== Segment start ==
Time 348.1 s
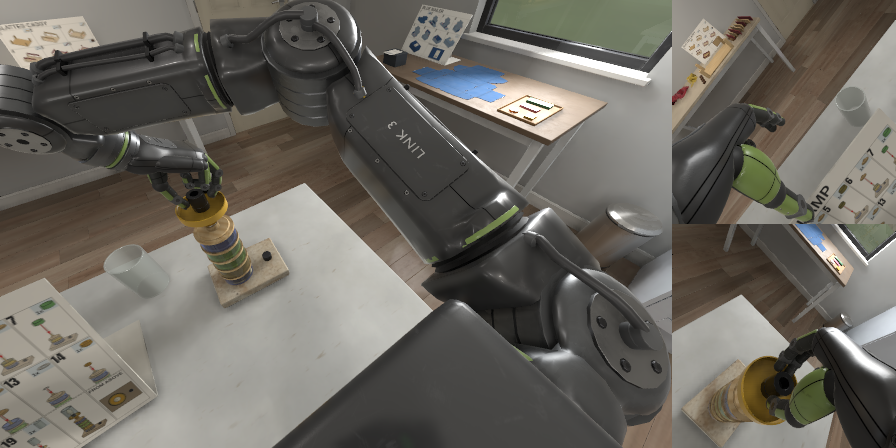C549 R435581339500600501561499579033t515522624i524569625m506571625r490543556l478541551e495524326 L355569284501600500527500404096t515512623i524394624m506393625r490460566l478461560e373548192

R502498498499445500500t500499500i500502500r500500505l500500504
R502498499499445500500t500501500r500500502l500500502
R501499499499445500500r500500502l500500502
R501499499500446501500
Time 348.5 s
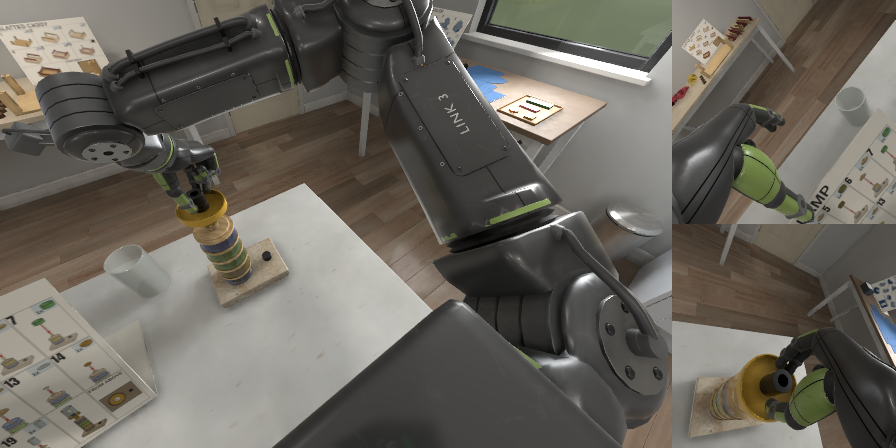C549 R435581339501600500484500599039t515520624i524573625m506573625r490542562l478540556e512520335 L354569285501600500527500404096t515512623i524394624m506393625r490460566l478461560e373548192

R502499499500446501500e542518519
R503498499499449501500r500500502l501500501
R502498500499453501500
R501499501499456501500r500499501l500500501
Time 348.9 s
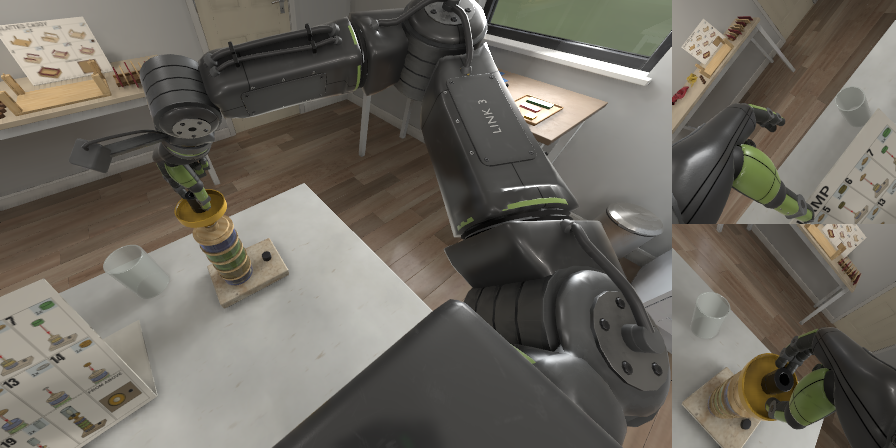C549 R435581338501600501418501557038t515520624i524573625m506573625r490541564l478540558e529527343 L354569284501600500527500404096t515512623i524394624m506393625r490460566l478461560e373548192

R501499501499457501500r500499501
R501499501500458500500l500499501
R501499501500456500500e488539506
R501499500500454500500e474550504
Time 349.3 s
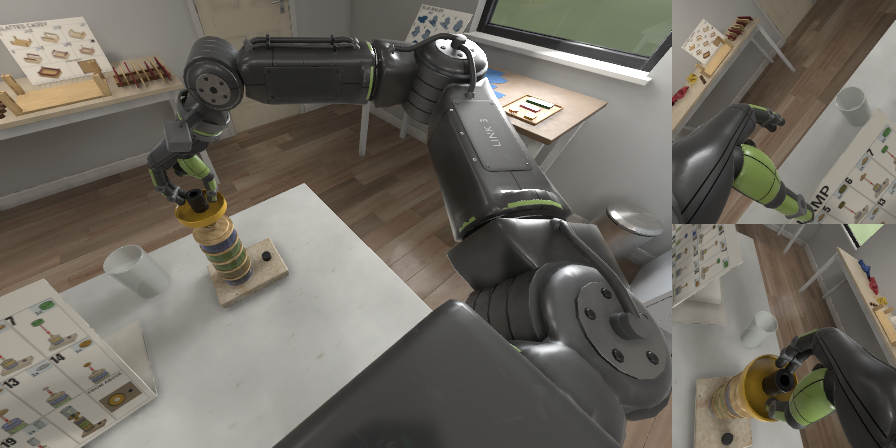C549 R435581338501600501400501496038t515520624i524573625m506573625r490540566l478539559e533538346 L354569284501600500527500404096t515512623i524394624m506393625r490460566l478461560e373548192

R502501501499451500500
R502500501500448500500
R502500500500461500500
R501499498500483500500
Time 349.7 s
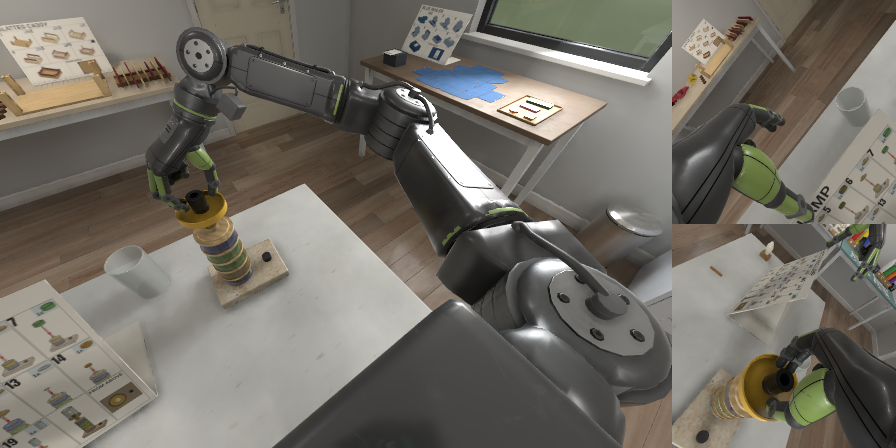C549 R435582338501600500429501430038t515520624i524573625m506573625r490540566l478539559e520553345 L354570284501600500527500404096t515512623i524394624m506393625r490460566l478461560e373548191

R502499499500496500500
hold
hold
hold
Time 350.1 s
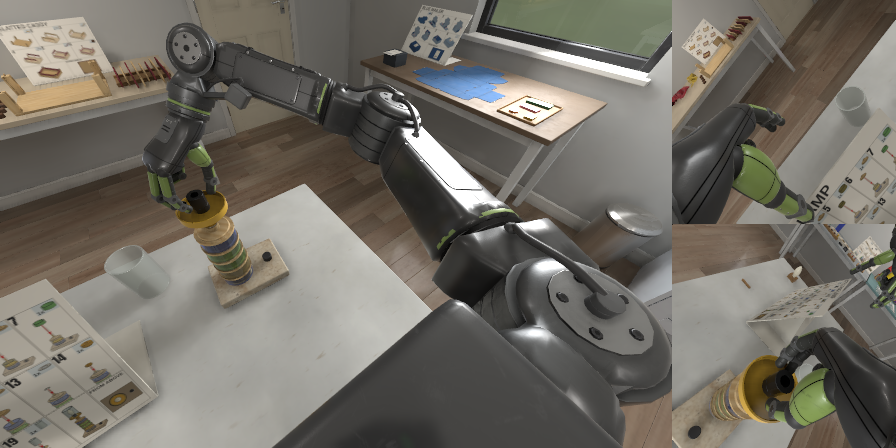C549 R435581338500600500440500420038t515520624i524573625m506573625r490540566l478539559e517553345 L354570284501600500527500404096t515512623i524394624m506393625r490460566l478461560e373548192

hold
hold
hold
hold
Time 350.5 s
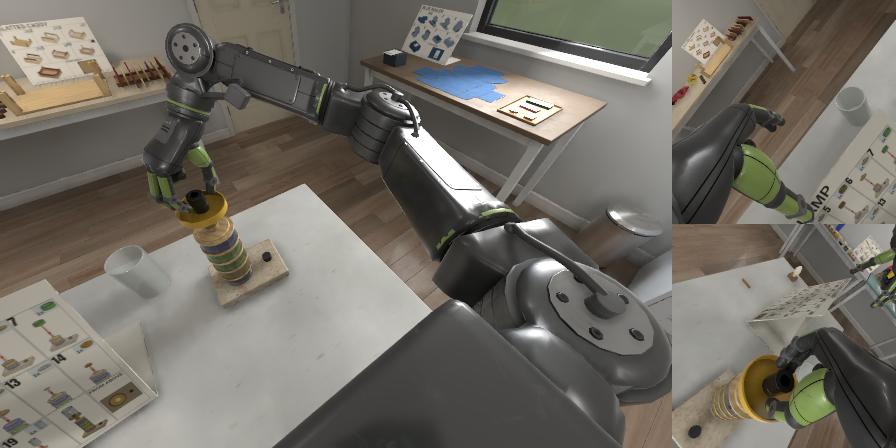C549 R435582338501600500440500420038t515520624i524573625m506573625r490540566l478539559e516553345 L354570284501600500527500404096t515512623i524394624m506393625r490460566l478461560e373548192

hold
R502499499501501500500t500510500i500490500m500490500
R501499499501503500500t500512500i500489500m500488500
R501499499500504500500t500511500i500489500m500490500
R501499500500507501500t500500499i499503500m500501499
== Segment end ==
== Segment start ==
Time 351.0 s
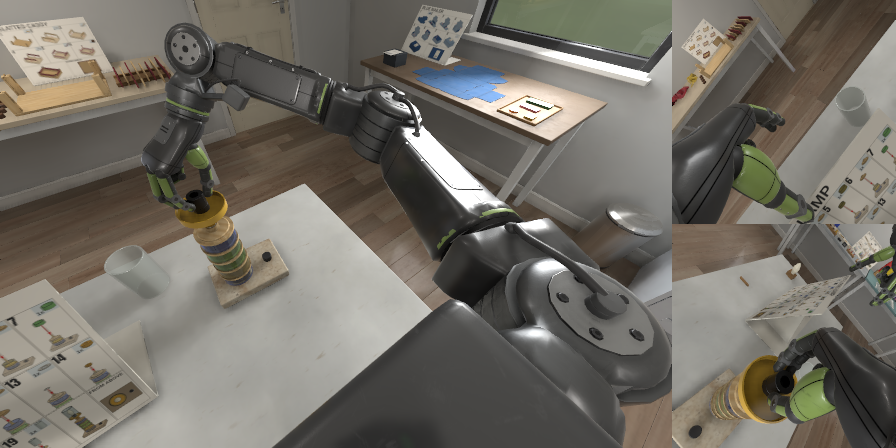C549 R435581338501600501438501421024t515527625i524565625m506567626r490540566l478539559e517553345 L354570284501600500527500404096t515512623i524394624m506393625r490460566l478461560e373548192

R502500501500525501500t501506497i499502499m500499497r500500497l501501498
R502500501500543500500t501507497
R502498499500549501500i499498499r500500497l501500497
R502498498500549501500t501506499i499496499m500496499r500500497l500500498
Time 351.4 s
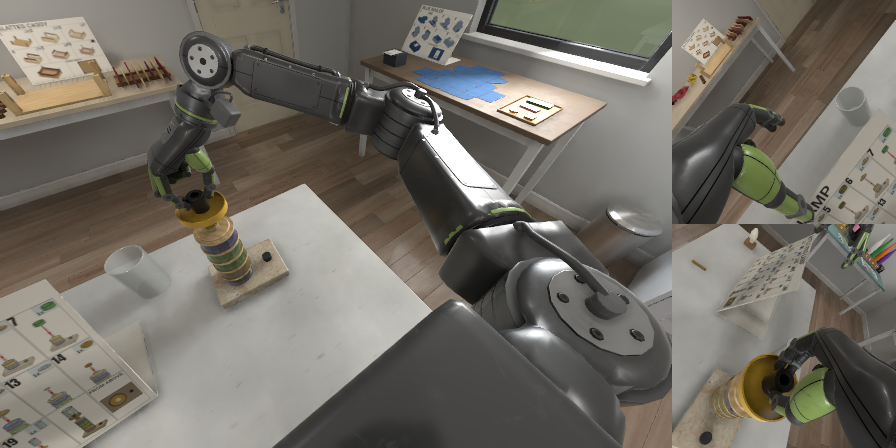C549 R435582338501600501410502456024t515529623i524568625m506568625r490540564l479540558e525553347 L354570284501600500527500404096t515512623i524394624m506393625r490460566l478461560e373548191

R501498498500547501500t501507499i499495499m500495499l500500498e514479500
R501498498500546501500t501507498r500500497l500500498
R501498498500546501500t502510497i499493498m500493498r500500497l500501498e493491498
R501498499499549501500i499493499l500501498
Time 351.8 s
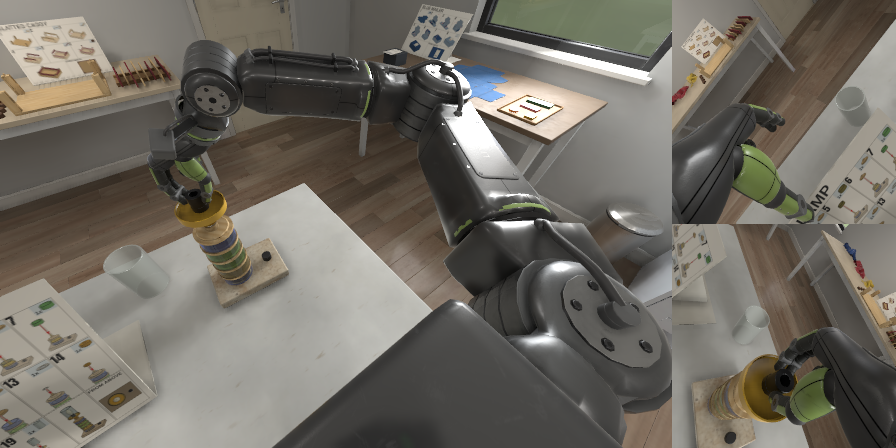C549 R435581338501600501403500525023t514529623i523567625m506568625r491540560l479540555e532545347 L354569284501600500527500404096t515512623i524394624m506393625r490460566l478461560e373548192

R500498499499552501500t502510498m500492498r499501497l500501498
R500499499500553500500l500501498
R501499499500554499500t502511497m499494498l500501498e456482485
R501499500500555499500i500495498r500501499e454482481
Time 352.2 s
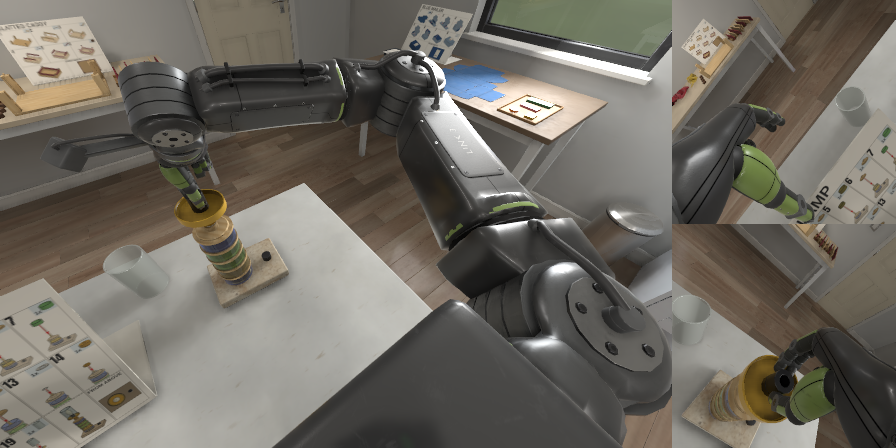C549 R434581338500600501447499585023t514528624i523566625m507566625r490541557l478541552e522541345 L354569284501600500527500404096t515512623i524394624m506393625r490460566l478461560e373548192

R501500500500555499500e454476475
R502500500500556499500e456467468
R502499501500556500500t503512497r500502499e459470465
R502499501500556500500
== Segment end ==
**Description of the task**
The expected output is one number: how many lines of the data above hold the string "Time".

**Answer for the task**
11